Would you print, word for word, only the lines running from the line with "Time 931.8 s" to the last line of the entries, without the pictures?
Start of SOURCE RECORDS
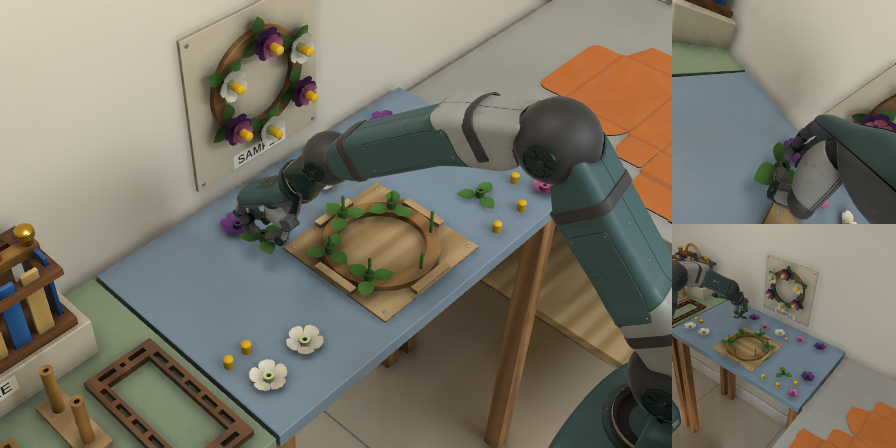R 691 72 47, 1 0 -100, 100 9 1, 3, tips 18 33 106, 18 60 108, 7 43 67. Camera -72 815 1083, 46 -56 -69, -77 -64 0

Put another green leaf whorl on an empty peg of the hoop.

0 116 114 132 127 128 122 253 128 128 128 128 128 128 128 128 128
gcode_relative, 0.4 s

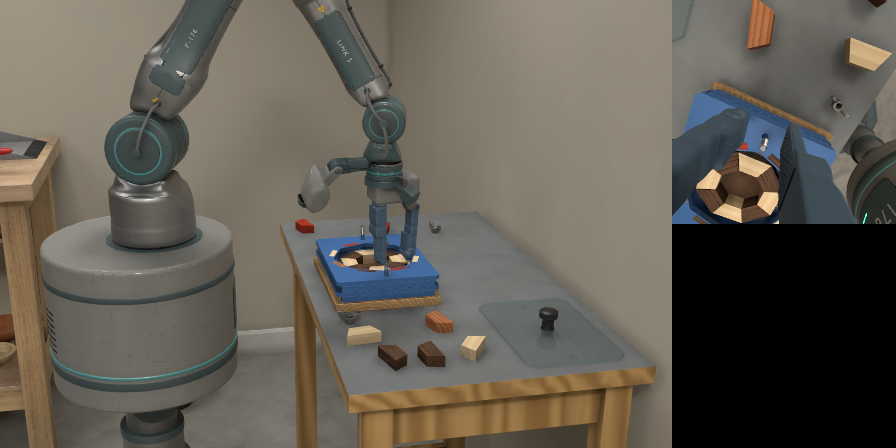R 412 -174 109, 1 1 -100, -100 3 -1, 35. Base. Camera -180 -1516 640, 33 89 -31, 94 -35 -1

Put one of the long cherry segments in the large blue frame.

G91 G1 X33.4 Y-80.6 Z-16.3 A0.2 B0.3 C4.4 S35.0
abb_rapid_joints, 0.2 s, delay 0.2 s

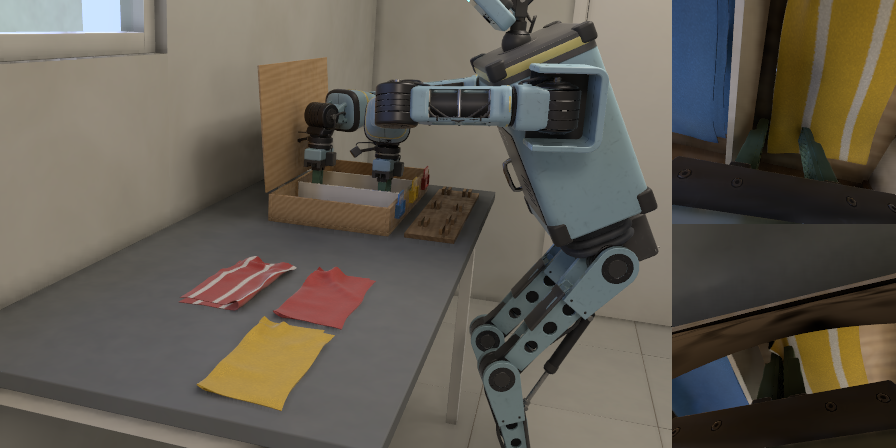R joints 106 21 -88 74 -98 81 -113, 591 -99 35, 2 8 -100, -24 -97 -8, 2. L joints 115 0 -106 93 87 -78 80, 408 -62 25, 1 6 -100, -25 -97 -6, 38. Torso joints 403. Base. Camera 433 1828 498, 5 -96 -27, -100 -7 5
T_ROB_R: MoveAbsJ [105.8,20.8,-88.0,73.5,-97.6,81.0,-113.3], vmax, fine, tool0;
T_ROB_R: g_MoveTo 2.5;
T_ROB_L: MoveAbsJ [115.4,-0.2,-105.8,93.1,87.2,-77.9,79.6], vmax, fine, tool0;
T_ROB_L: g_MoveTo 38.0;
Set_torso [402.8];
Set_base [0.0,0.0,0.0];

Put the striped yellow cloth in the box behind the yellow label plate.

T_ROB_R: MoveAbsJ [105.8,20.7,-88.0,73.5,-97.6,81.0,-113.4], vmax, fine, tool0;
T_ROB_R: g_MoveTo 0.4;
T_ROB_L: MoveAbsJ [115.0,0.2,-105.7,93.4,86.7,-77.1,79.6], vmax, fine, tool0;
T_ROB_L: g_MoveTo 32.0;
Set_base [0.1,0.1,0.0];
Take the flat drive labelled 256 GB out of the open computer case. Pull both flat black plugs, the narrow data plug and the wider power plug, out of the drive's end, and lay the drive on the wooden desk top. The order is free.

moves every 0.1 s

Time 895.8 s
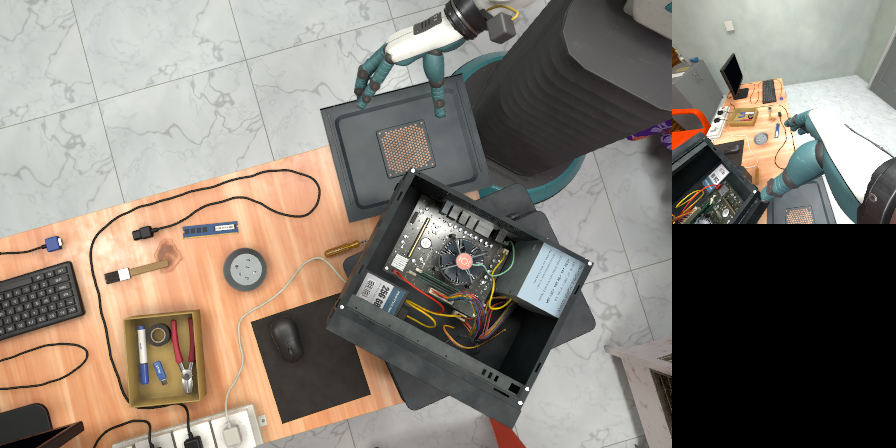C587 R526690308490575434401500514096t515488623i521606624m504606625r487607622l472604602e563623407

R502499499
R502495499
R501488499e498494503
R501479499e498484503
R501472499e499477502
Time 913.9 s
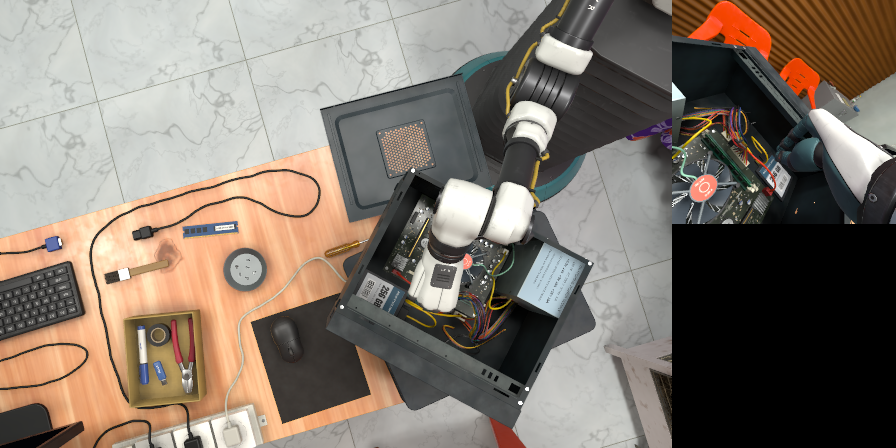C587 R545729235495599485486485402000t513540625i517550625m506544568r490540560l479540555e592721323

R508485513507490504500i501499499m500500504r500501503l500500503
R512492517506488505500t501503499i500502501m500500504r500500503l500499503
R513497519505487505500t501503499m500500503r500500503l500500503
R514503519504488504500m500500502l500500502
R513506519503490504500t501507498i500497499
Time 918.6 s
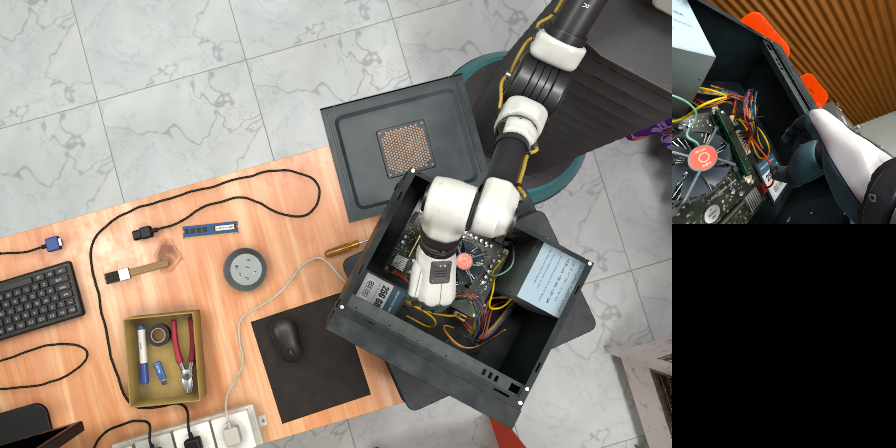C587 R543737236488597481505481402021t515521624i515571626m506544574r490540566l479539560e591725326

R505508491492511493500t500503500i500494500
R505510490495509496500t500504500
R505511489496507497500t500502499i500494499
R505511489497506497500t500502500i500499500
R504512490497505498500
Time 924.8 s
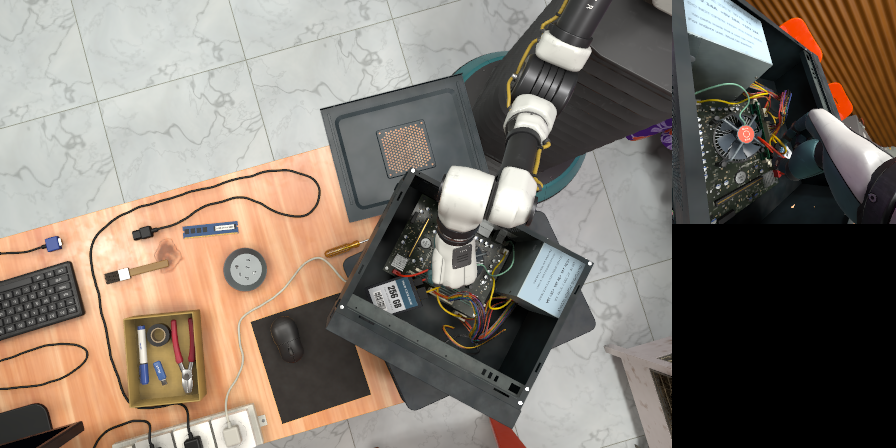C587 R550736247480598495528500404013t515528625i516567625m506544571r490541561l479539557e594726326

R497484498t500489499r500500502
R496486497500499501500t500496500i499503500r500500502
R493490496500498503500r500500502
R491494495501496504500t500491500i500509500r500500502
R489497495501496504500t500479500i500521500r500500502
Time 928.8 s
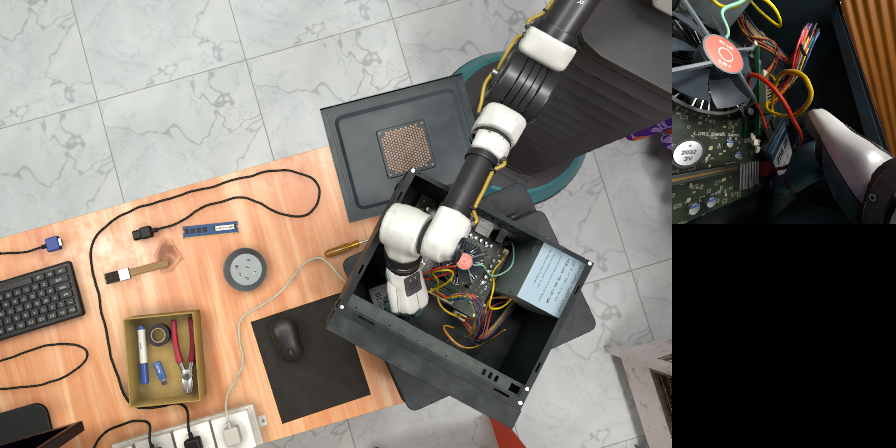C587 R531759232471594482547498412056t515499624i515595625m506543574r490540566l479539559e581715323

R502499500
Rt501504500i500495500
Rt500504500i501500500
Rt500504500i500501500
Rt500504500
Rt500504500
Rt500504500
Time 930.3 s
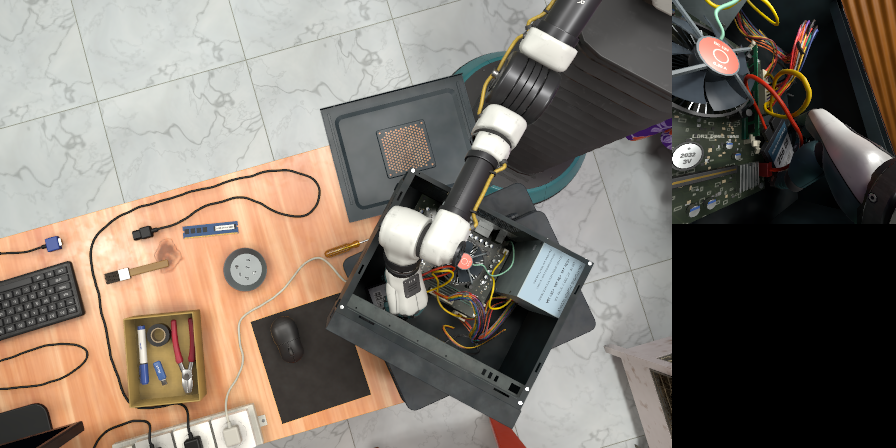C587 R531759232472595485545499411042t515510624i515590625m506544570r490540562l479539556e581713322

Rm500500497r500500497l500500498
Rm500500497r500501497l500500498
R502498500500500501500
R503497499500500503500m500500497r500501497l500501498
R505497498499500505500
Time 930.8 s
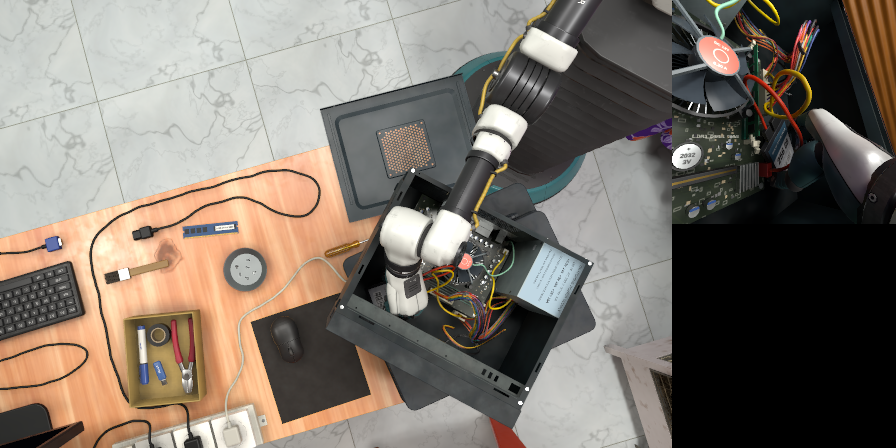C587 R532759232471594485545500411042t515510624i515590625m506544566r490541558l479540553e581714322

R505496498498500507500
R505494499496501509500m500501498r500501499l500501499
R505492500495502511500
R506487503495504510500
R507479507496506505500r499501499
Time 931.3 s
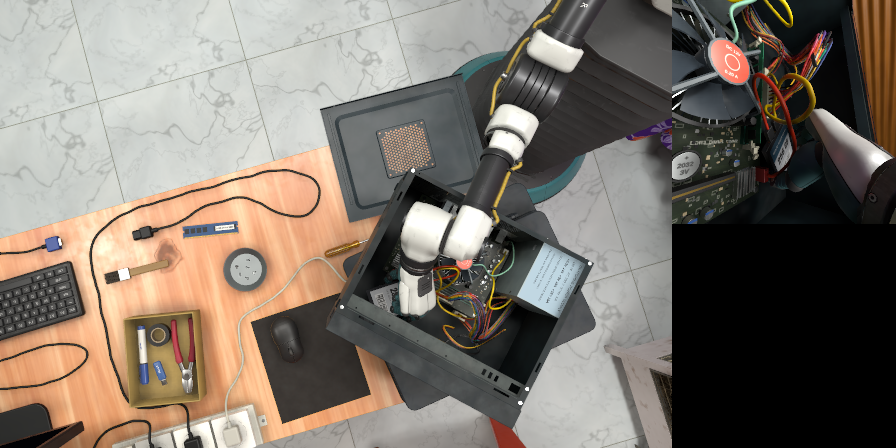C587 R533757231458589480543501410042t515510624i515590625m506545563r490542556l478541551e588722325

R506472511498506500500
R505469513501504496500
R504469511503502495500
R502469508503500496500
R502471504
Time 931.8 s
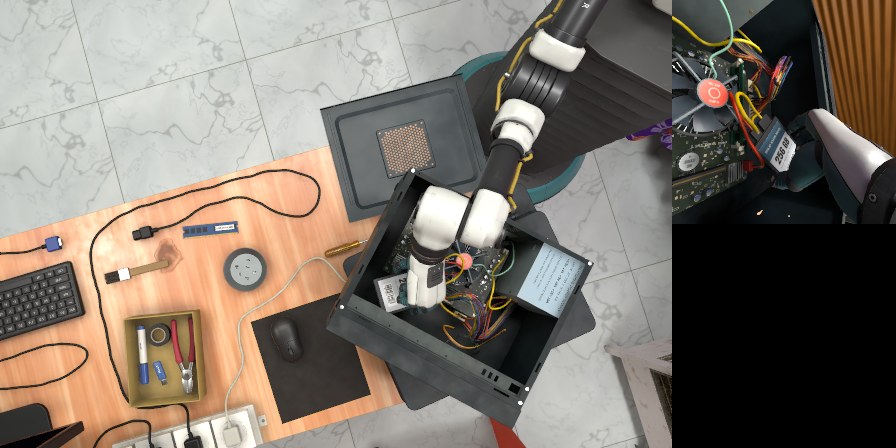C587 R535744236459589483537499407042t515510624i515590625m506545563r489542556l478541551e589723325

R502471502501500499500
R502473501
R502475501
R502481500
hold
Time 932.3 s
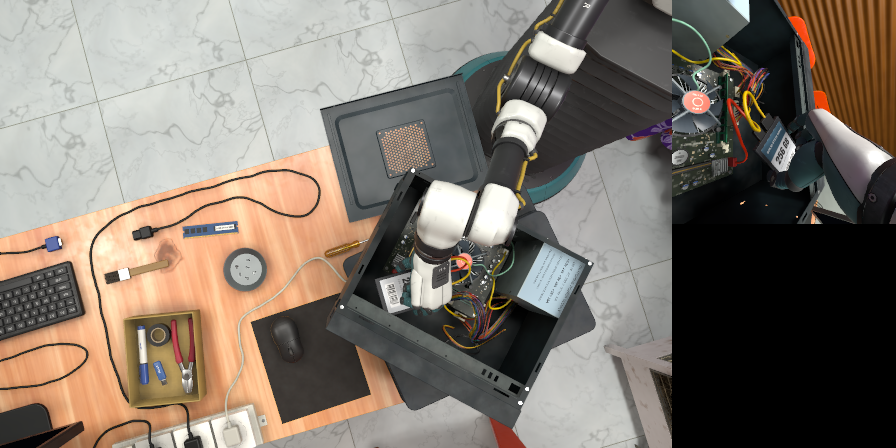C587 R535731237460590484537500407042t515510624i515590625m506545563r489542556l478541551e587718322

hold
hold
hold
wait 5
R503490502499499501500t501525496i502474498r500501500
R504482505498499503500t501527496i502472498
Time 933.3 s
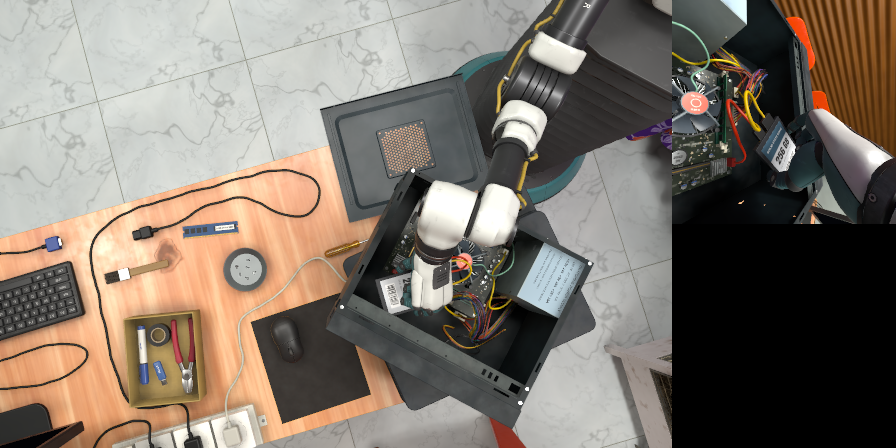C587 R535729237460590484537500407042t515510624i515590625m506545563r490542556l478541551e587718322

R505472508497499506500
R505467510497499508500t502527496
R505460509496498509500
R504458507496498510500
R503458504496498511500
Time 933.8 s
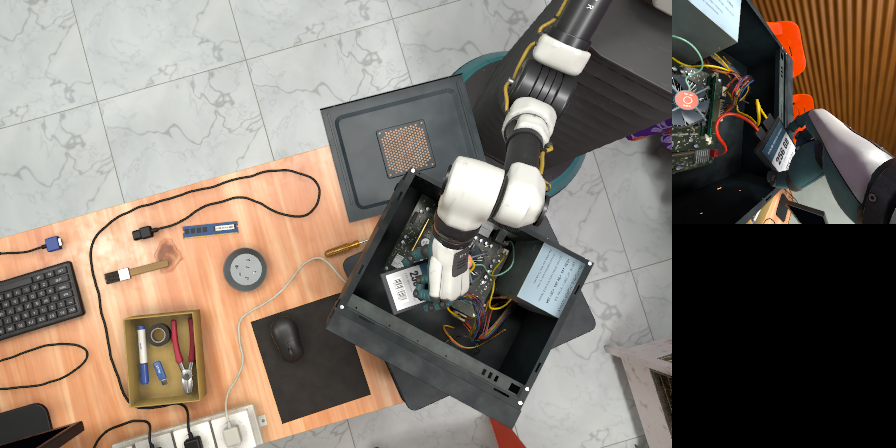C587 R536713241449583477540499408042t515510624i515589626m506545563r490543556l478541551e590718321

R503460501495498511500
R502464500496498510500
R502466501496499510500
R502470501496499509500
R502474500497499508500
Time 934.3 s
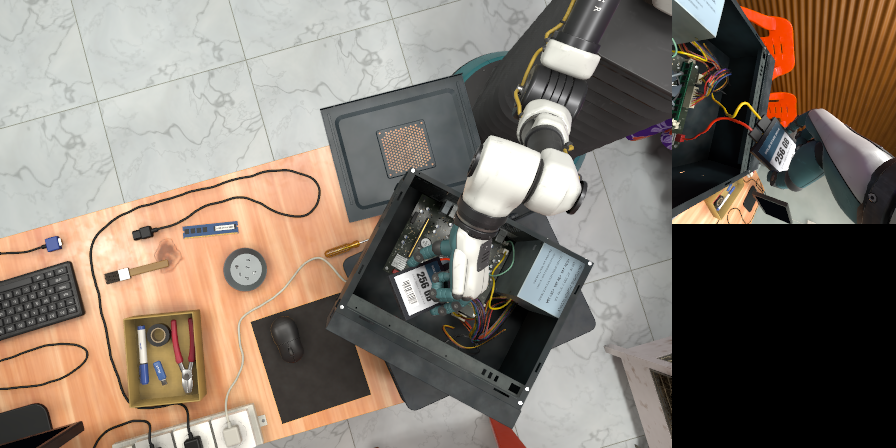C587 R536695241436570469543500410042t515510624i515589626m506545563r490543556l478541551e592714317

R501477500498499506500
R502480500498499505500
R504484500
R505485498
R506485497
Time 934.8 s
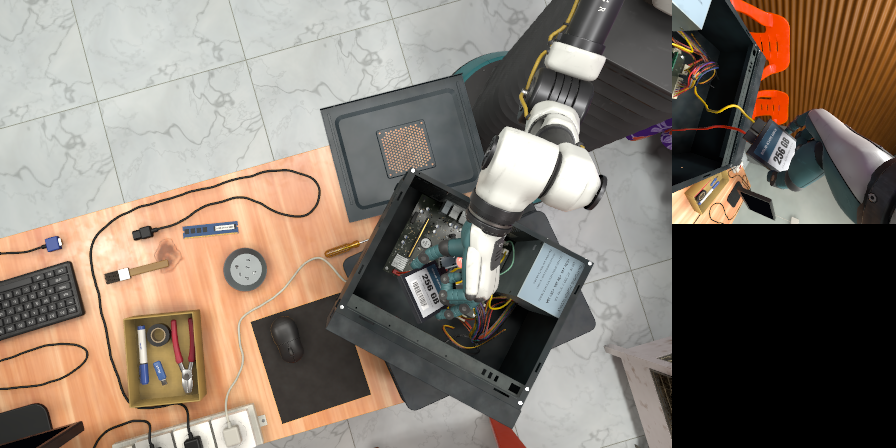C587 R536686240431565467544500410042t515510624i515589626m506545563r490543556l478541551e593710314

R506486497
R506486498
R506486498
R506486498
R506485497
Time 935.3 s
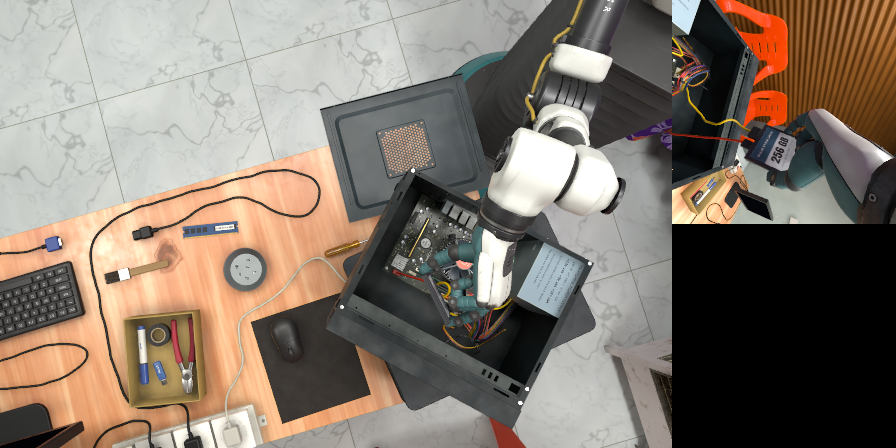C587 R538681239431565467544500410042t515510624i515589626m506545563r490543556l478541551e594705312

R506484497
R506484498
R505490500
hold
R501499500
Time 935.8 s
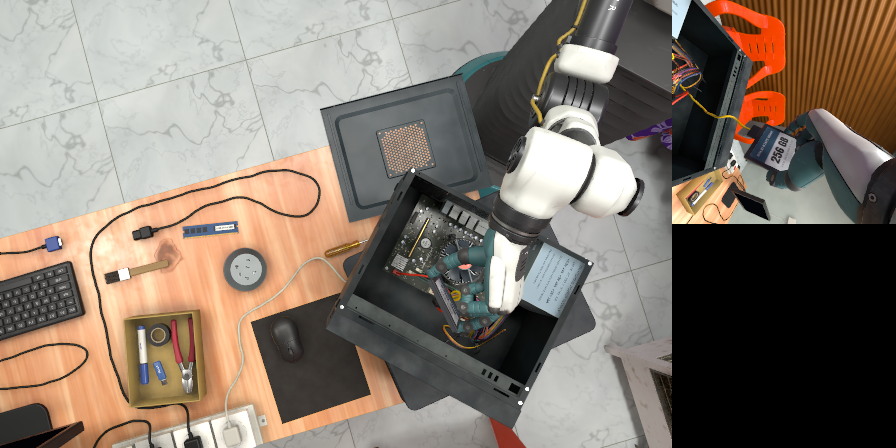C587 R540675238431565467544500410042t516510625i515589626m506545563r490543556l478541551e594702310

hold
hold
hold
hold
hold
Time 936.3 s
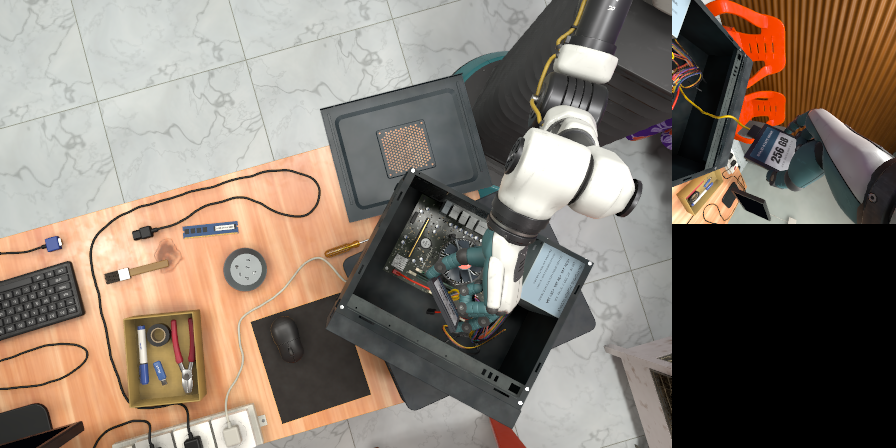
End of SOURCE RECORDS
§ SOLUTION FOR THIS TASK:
Time 931.8 s
C587 R535744236459589483537499407042t515510624i515590625m506545563r489542556l478541551e589723325

R502471502501500499500
R502473501
R502475501
R502481500
hold
Time 932.3 s
C587 R535731237460590484537500407042t515510624i515590625m506545563r489542556l478541551e587718322

hold
hold
hold
wait 5
R503490502499499501500t501525496i502474498r500501500
R504482505498499503500t501527496i502472498
Time 933.3 s
C587 R535729237460590484537500407042t515510624i515590625m506545563r490542556l478541551e587718322

R505472508497499506500
R505467510497499508500t502527496
R505460509496498509500
R504458507496498510500
R503458504496498511500
Time 933.8 s
C587 R536713241449583477540499408042t515510624i515589626m506545563r490543556l478541551e590718321

R503460501495498511500
R502464500496498510500
R502466501496499510500
R502470501496499509500
R502474500497499508500
Time 934.3 s
C587 R536695241436570469543500410042t515510624i515589626m506545563r490543556l478541551e592714317

R501477500498499506500
R502480500498499505500
R504484500
R505485498
R506485497
Time 934.8 s
C587 R536686240431565467544500410042t515510624i515589626m506545563r490543556l478541551e593710314

R506486497
R506486498
R506486498
R506486498
R506485497
Time 935.3 s
C587 R538681239431565467544500410042t515510624i515589626m506545563r490543556l478541551e594705312

R506484497
R506484498
R505490500
hold
R501499500
Time 935.8 s
C587 R540675238431565467544500410042t516510625i515589626m506545563r490543556l478541551e594702310

hold
hold
hold
hold
hold
Time 936.3 s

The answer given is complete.